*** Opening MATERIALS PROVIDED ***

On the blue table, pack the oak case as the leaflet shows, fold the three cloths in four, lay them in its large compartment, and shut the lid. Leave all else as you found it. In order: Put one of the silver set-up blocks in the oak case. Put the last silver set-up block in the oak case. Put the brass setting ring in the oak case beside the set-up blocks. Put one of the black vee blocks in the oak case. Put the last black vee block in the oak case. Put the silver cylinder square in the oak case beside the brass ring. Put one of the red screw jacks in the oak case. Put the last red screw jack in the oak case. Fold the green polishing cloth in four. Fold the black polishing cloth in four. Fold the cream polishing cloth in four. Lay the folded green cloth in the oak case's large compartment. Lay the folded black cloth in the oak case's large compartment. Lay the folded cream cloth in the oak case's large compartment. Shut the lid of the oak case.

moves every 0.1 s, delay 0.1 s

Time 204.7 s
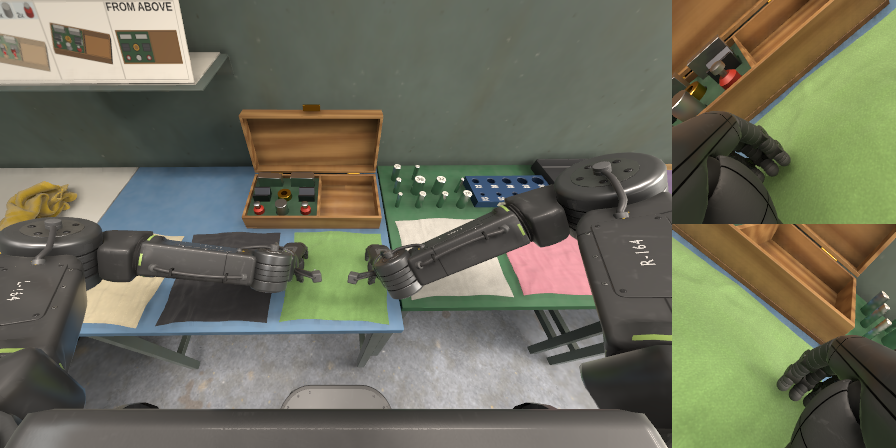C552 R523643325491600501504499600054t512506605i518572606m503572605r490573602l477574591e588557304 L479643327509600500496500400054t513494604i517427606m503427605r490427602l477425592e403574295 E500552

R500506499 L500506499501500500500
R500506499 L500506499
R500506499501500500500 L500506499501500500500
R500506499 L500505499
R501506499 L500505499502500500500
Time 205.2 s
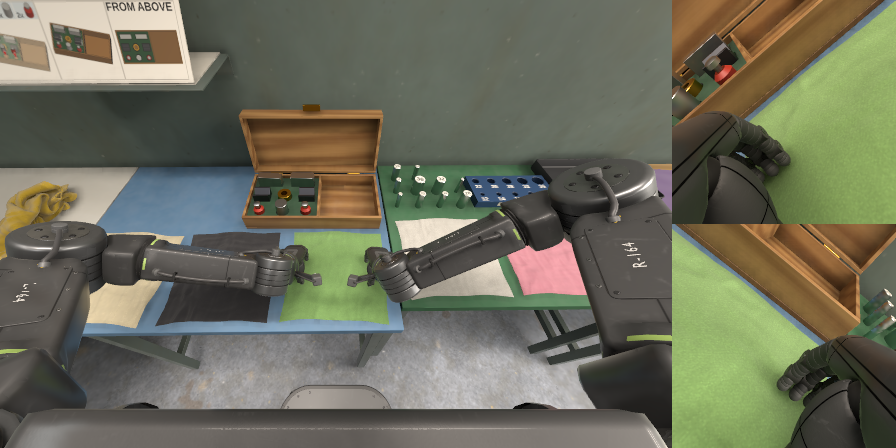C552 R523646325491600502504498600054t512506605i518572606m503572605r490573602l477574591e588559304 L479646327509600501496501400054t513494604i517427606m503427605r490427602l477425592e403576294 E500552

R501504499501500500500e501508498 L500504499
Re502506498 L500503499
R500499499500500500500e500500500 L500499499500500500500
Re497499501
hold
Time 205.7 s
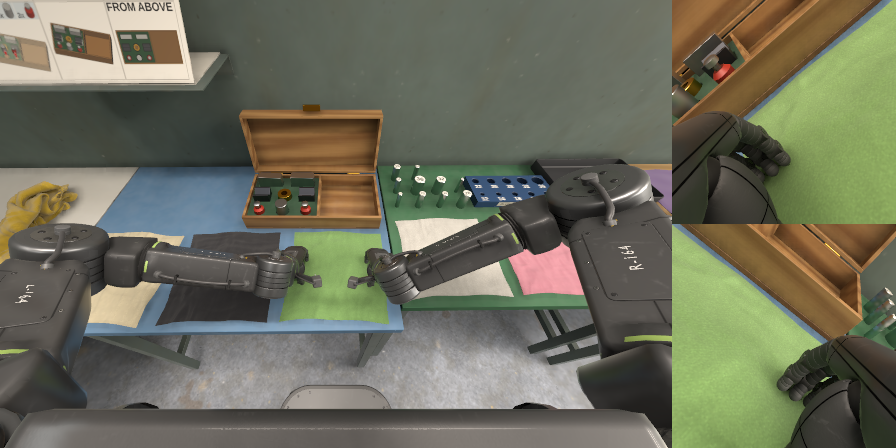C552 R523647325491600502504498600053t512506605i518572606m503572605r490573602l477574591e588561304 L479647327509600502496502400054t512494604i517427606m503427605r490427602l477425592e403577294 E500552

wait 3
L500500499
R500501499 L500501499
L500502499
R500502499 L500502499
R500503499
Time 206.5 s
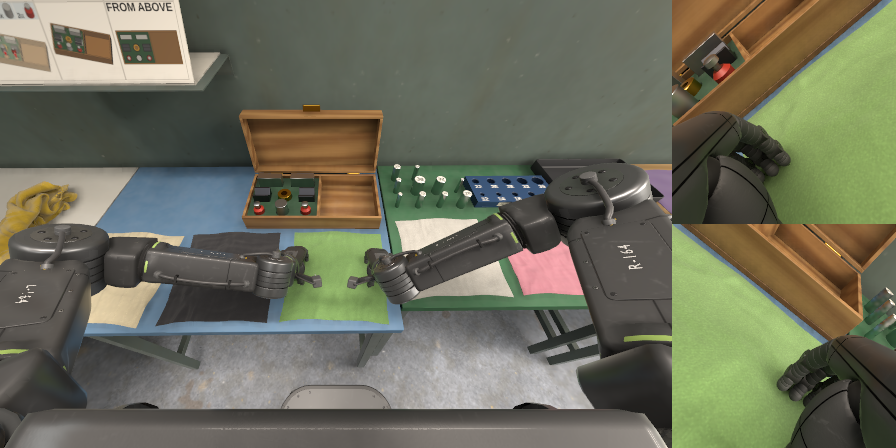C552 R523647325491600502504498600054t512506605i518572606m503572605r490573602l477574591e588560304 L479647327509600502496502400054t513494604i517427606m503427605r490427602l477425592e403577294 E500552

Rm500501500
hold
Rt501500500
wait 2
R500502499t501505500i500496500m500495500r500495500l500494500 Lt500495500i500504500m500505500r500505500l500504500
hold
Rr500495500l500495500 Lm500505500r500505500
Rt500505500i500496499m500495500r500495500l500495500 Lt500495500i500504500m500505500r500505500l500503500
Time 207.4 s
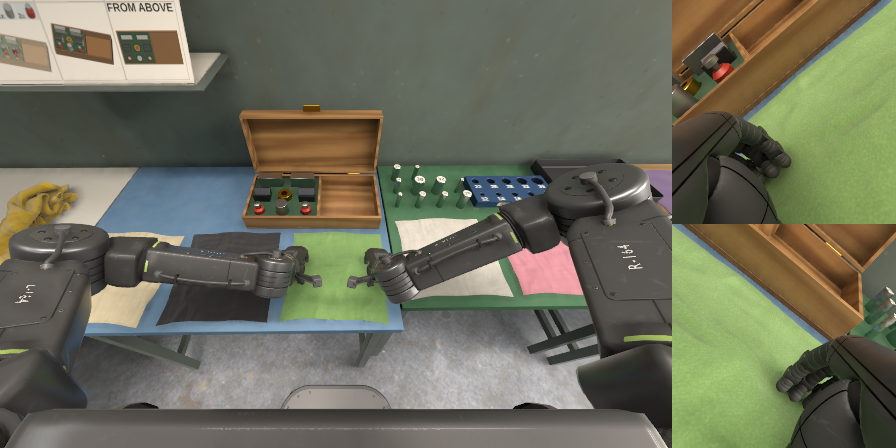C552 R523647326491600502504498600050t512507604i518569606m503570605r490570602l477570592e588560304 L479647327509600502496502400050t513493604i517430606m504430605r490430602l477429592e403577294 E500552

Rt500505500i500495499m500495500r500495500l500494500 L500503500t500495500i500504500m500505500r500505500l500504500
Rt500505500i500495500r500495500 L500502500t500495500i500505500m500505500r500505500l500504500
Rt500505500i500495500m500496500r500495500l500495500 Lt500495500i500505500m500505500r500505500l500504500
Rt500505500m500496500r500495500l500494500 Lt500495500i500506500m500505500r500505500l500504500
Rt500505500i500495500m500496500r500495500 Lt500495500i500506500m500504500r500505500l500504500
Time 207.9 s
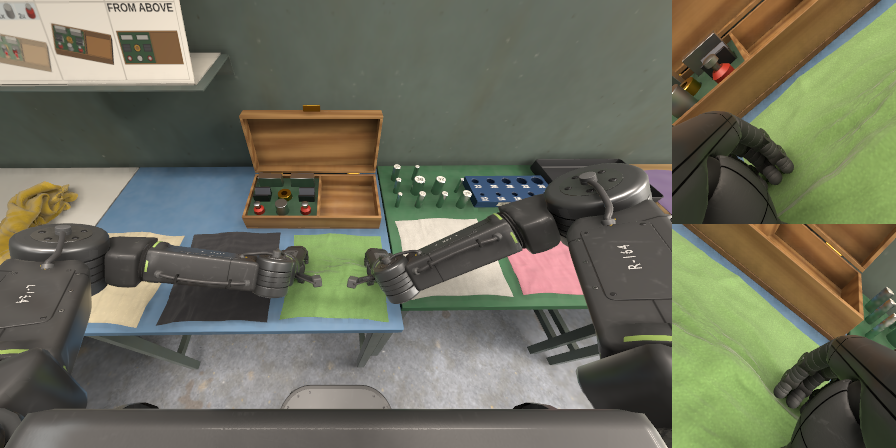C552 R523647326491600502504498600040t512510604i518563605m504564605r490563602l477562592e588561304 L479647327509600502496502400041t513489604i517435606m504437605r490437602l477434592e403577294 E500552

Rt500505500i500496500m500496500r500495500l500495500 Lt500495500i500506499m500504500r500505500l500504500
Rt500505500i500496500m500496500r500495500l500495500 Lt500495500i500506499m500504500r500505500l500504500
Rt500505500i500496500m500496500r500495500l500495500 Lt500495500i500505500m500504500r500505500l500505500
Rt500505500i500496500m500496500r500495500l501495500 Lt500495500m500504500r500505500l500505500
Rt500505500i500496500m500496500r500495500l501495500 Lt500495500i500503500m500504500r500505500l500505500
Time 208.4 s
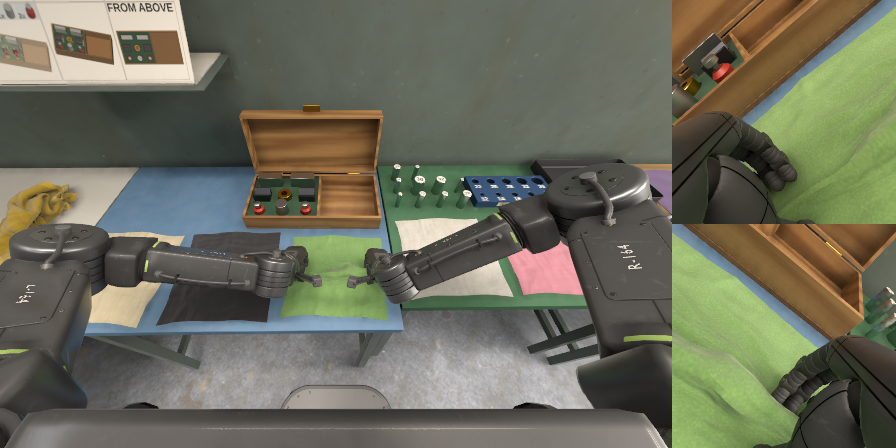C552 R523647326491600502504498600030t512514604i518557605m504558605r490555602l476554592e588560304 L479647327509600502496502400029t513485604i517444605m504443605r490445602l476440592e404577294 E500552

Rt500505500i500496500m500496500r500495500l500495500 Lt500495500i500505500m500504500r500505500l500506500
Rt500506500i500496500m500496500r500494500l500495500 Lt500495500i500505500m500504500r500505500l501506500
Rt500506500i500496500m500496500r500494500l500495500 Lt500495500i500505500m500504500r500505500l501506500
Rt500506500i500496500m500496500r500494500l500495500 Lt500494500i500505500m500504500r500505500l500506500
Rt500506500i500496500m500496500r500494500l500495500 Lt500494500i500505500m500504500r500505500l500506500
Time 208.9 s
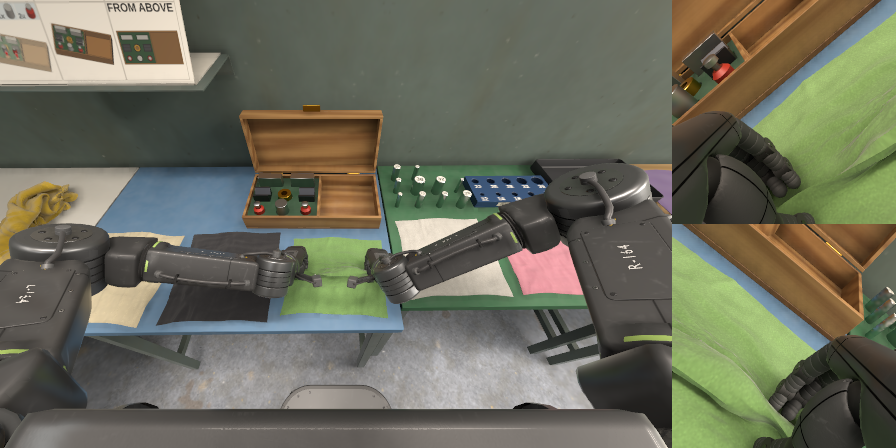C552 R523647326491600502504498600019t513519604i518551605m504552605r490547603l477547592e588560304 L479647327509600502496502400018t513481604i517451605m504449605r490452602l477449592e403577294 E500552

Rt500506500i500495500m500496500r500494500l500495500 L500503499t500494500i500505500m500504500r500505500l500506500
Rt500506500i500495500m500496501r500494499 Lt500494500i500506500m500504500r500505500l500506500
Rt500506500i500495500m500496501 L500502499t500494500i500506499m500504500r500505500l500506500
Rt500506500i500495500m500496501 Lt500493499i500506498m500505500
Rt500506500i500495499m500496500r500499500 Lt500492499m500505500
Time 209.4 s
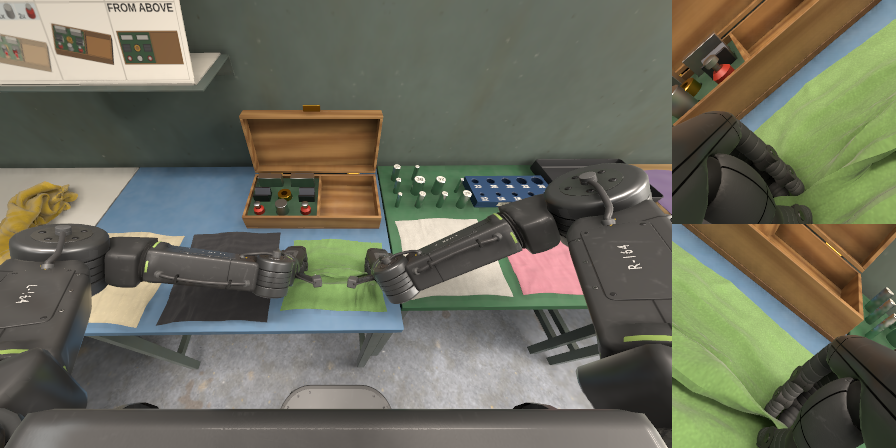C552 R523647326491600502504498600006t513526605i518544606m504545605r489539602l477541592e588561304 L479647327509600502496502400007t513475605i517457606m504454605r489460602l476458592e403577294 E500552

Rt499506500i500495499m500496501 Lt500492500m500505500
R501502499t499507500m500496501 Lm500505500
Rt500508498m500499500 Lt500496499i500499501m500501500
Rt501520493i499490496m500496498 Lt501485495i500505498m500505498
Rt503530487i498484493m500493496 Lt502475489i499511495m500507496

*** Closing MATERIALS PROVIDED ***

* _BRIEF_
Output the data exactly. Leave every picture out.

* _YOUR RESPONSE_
On the blue table, pack the oak case as the leaflet shows, fold the three cloths in four, lay them in its large compartment, and shut the lid. Leave all else as you found it. In order: Put one of the silver set-up blocks in the oak case. Put the last silver set-up block in the oak case. Put the brass setting ring in the oak case beside the set-up blocks. Put one of the black vee blocks in the oak case. Put the last black vee block in the oak case. Put the silver cylinder square in the oak case beside the brass ring. Put one of the red screw jacks in the oak case. Put the last red screw jack in the oak case. Fold the green polishing cloth in four. Fold the black polishing cloth in four. Fold the cream polishing cloth in four. Lay the folded green cloth in the oak case's large compartment. Lay the folded black cloth in the oak case's large compartment. Lay the folded cream cloth in the oak case's large compartment. Shut the lid of the oak case.

moves every 0.1 s, delay 0.1 s

Time 204.7 s
C552 R523643325491600501504499600054t512506605i518572606m503572605r490573602l477574591e588557304 L479643327509600500496500400054t513494604i517427606m503427605r490427602l477425592e403574295 E500552

R500506499 L500506499501500500500
R500506499 L500506499
R500506499501500500500 L500506499501500500500
R500506499 L500505499
R501506499 L500505499502500500500
Time 205.2 s
C552 R523646325491600502504498600054t512506605i518572606m503572605r490573602l477574591e588559304 L479646327509600501496501400054t513494604i517427606m503427605r490427602l477425592e403576294 E500552

R501504499501500500500e501508498 L500504499
Re502506498 L500503499
R500499499500500500500e500500500 L500499499500500500500
Re497499501
hold
Time 205.7 s
C552 R523647325491600502504498600053t512506605i518572606m503572605r490573602l477574591e588561304 L479647327509600502496502400054t512494604i517427606m503427605r490427602l477425592e403577294 E500552

wait 3
L500500499
R500501499 L500501499
L500502499
R500502499 L500502499
R500503499
Time 206.5 s
C552 R523647325491600502504498600054t512506605i518572606m503572605r490573602l477574591e588560304 L479647327509600502496502400054t513494604i517427606m503427605r490427602l477425592e403577294 E500552

Rm500501500
hold
Rt501500500
wait 2
R500502499t501505500i500496500m500495500r500495500l500494500 Lt500495500i500504500m500505500r500505500l500504500
hold
Rr500495500l500495500 Lm500505500r500505500
Rt500505500i500496499m500495500r500495500l500495500 Lt500495500i500504500m500505500r500505500l500503500
Time 207.4 s
C552 R523647326491600502504498600050t512507604i518569606m503570605r490570602l477570592e588560304 L479647327509600502496502400050t513493604i517430606m504430605r490430602l477429592e403577294 E500552

Rt500505500i500495499m500495500r500495500l500494500 L500503500t500495500i500504500m500505500r500505500l500504500
Rt500505500i500495500r500495500 L500502500t500495500i500505500m500505500r500505500l500504500
Rt500505500i500495500m500496500r500495500l500495500 Lt500495500i500505500m500505500r500505500l500504500
Rt500505500m500496500r500495500l500494500 Lt500495500i500506500m500505500r500505500l500504500
Rt500505500i500495500m500496500r500495500 Lt500495500i500506500m500504500r500505500l500504500
Time 207.9 s
C552 R523647326491600502504498600040t512510604i518563605m504564605r490563602l477562592e588561304 L479647327509600502496502400041t513489604i517435606m504437605r490437602l477434592e403577294 E500552

Rt500505500i500496500m500496500r500495500l500495500 Lt500495500i500506499m500504500r500505500l500504500
Rt500505500i500496500m500496500r500495500l500495500 Lt500495500i500506499m500504500r500505500l500504500
Rt500505500i500496500m500496500r500495500l500495500 Lt500495500i500505500m500504500r500505500l500505500
Rt500505500i500496500m500496500r500495500l501495500 Lt500495500m500504500r500505500l500505500
Rt500505500i500496500m500496500r500495500l501495500 Lt500495500i500503500m500504500r500505500l500505500
Time 208.4 s
C552 R523647326491600502504498600030t512514604i518557605m504558605r490555602l476554592e588560304 L479647327509600502496502400029t513485604i517444605m504443605r490445602l476440592e404577294 E500552

Rt500505500i500496500m500496500r500495500l500495500 Lt500495500i500505500m500504500r500505500l500506500
Rt500506500i500496500m500496500r500494500l500495500 Lt500495500i500505500m500504500r500505500l501506500
Rt500506500i500496500m500496500r500494500l500495500 Lt500495500i500505500m500504500r500505500l501506500
Rt500506500i500496500m500496500r500494500l500495500 Lt500494500i500505500m500504500r500505500l500506500
Rt500506500i500496500m500496500r500494500l500495500 Lt500494500i500505500m500504500r500505500l500506500
Time 208.9 s
C552 R523647326491600502504498600019t513519604i518551605m504552605r490547603l477547592e588560304 L479647327509600502496502400018t513481604i517451605m504449605r490452602l477449592e403577294 E500552

Rt500506500i500495500m500496500r500494500l500495500 L500503499t500494500i500505500m500504500r500505500l500506500
Rt500506500i500495500m500496501r500494499 Lt500494500i500506500m500504500r500505500l500506500
Rt500506500i500495500m500496501 L500502499t500494500i500506499m500504500r500505500l500506500
Rt500506500i500495500m500496501 Lt500493499i500506498m500505500
Rt500506500i500495499m500496500r500499500 Lt500492499m500505500
Time 209.4 s
C552 R523647326491600502504498600006t513526605i518544606m504545605r489539602l477541592e588561304 L479647327509600502496502400007t513475605i517457606m504454605r489460602l476458592e403577294 E500552

Rt499506500i500495499m500496501 Lt500492500m500505500
R501502499t499507500m500496501 Lm500505500
Rt500508498m500499500 Lt500496499i500499501m500501500
Rt501520493i499490496m500496498 Lt501485495i500505498m500505498
Rt503530487i498484493m500493496 Lt502475489i499511495m500507496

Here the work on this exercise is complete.